Макару показалось, что старая женщина хочет встать, но руки на ее коленях не пошевелились, только лицо, белое под черным платком, медленным движением поворотилось к оконцу.
— Пусти меня, мамочка! Я картошек им снесу!..
Оба, Макар и старая женщина, понимали, что Анна старается увести девочку. Сухо треснула, глухо откинулась пустым лесом, ударила дробным звуком в оконце автоматная очередь. И тут же отчаянный детский вопль, казалось, прорезал стены:
— Они дяденьку убили-и-и!..
Анна втащила в дом кричащую, наверно, бившуюся у нее в руках девочку; Макар это почувствовал по тому, как дрогнула от прихлопнутой двери стена.

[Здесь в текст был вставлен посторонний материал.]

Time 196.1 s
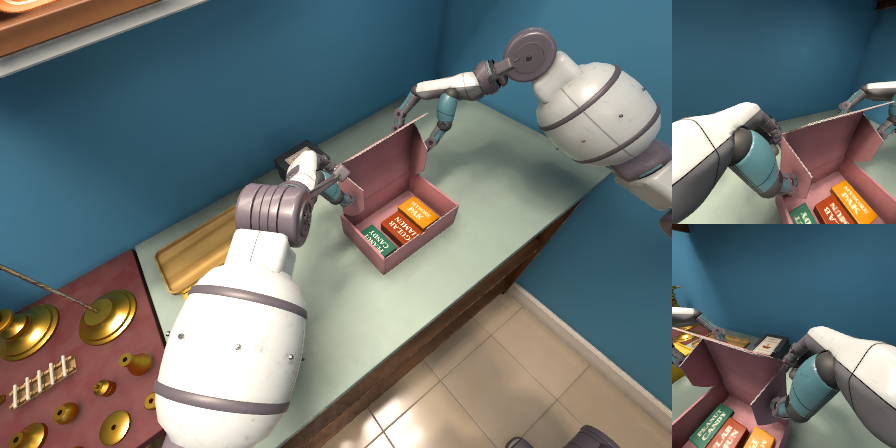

Первый раз за все дни, что провел он здесь, он слышал через стены и двери неостановимый плач потрясенной Годиночки.
Старая женщина сидела неподвижно, оборотив лицо к оконцу. Поднялась, сдвинула табурет в угол, выпрямилась, ровным голосом сказала:
— Думай, солдат…
3— Дядь Макар, эва чего тебе припас!
Серега положил на табурет тяжелую ребристую гранату, прижал ладошками, как живого птенца. Макар отвел детские руки, взял гранату. Запал был вставлен. Подумал с неуютным холодком, что мог бы натворить этой опасной штукой неуемный малец, убрал от греха под подушку.
Серега, хитро щурясь, наблюдал за лицом Макара, заученным движением тут же вытянул из-за пазухи пистолет, заблестев глазами, ловко прицелился в пол.
— Ну-ну!.. — только и сказал Макар, стараясь быть спокойным, принял пистолет из тонкой мальчишеской руки.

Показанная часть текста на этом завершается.